質問主意書

第176回国会(臨時会)

答弁書


答弁書第七号

内閣参質一七六第七号
  平成二十二年十月十二日
内閣総理大臣 菅 直人   


       参議院議長 西岡 武夫 殿

参議院議員糸数慶子君提出クラスター弾禁止条約に関する質問に対し、別紙答弁書を送付する。



   参議院議員糸数慶子君提出クラスター弾禁止条約に関する質問に対する答弁書

一について

 クラスター弾に関する条約(平成二十二年条約第五号。以下「本条約」という。)は、クラスター弾の使用、生産、保有、移譲等の禁止及びその廃棄等を義務付けるとともに、国際的な協力の枠組みの構築等について規定している。
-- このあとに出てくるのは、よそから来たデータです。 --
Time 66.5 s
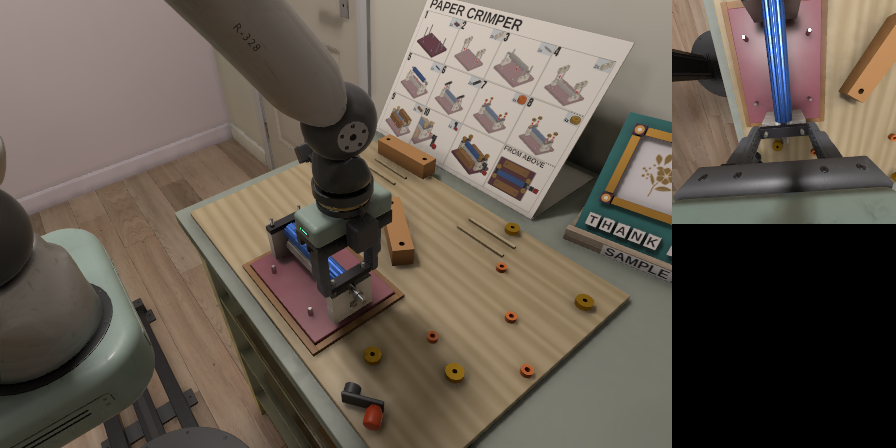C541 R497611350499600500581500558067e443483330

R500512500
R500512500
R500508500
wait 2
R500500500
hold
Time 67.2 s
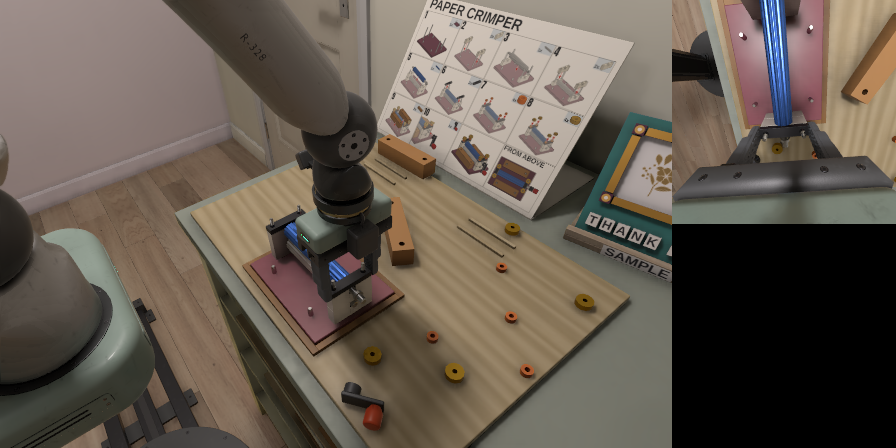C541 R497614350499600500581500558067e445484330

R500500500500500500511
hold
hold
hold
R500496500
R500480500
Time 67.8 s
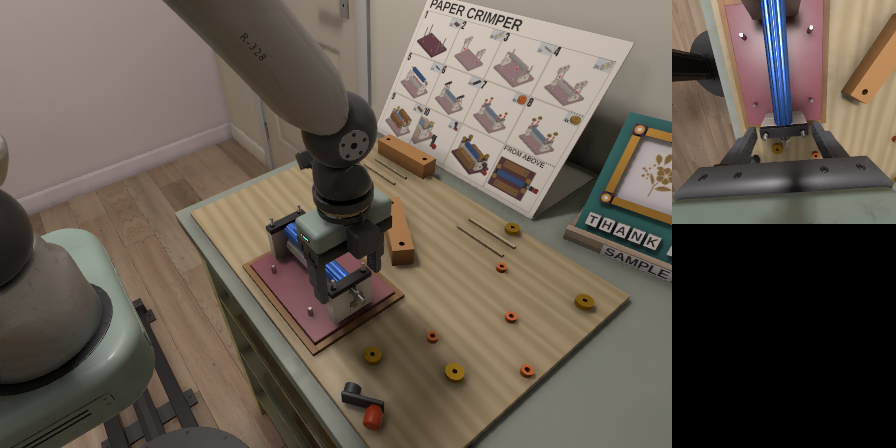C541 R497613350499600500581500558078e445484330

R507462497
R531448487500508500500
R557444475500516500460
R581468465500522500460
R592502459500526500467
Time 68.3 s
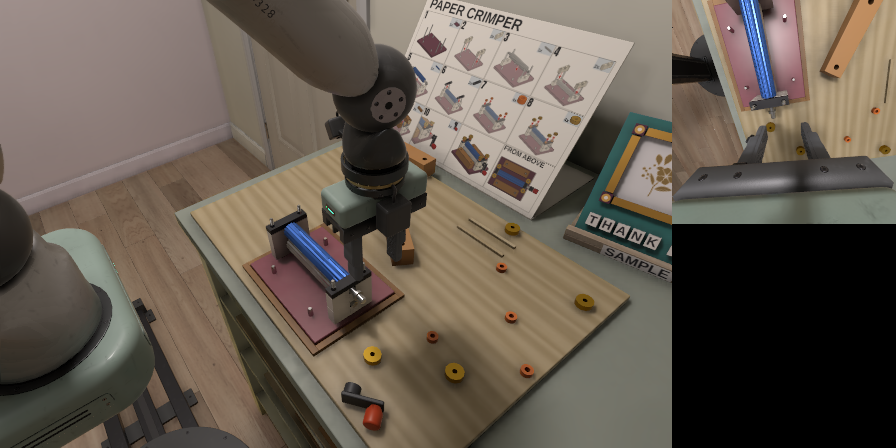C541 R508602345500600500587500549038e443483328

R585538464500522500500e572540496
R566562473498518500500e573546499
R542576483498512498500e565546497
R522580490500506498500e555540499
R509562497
我が国による本条約の締結は、クラスター弾がもたらす人道上の懸念への対応に向けた国際的な協力を促進するとの見地から有意義であると考える。

二について

 現時点において陸上自衛隊が保有するクラスター弾の種類及び保有数は、「多連装ロケットシステム二百九十八ミリメートル、M二六多目的弾」が二千二百三十二発、「七十ミリメートルRL、M二六一多目的弾」が七千三百二十九発及び「〇三式百五十五ミリメートルりゅう弾砲用多目的弾」が二千七百二発であり、保有総数は、一万二千二百六十三発である。また、現時点において航空自衛隊が保有するクラスター弾の種類及び保有数は、「千ポンドクラスター爆弾(CBU―八七/B)」が千七百四十八発である。なお、海上自衛隊は、クラスター弾を保有していない。

三について

 現在、クラスター弾の具体的な廃棄方法、廃棄期間、廃棄費用等についての調査を民間委託しているところであり、この調査結果を踏まえた上で自衛隊が保有するクラスター弾の具体的な廃棄計画を決定することとしている。

四について

 我が国は、クラスター弾がもたらす人道上の懸念への対応に向けた国際的な協力を促進するとの見地から、できる限り多くの国が本条約を締結し、かつ、非締約国であってもクラスター弾の使用を抑制することが重要であると考えている。
 このような考えに基づき、我が国は、二国間及び多数国間の協議の機会を通じて、中国、ロシア、米国を含む非締約国に対し、本条約第二十一条1及び2の規定の趣旨を説明し、理解を求めるなどの働きかけを行っている。また、我が国は、ラオス(本年十一月に開催される本条約の第一回締約国会議の議長国)、ベルギー、カナダ等と協力して、八十四か国の非締約国に対し書簡を発出し、非締約国による本条約の早期締結を働きかけている。

五について

 本条約第二十一条1及び2の規定は、締約国が非締約国に対し本条約の批准等を奨励すること及び非締約国がクラスター弾の使用を抑制するよう締約国が最善の努力を払う旨を規定しているが、同条3の規定は、締約国又はその軍事上の要員若しくは国民は、締約国に対して禁止されている活動を行うことのある非締約国との間で一定の軍事的な協力及び軍事行動を行うことができる旨を規定している。
 これらの規定は、締約国が非締約国と共に国際連合平和維持活動等に参加する場合や非締約国の軍隊が締約国に駐留を認められる場合があるという国際社会の現実と、できる限り多くの国の参加を得て、クラスター弾がもたらす人道上の懸念への対応に向けた国際的な協力の枠組みを早期に構築する必要性とのバランスを考慮した上で作成されたものであると理解している。

六及び七について

 「沖縄に駐留する米軍は、クラスター弾を使用した訓練等を実施している」との御指摘については、そのような報道があったことは承知している。また、本年九月三十日に沖縄県嘉手納町議会より、政府に対し、FA一八戦闘攻撃機によるクラスター弾搭載投下訓練に対する意見書が提出されたことは承知している。
 米国によれば、在日米軍は、日本国とアメリカ合衆国との間の相互協力及び安全保障条約(昭和三十五年条約第六号)の目的の達成のために必要な訓練を定期的に行っているが、訓練内容、使用弾種、訓練実施場所等の詳細については、運用上の理由から明らかにできないとしている。
 その上で、あくまで一般論としていえば、米国は、本条約を締結していないことから、本条約上の義務を負っていない。また、我が国も、本条約上、在日米軍によるクラスター弾の使用を禁止する義務は負っていない。ただし、我が国は、本条約第二十一条2の規定に従い、米国によるクラスター弾の使用を抑制するよう最善の努力を払う考えである。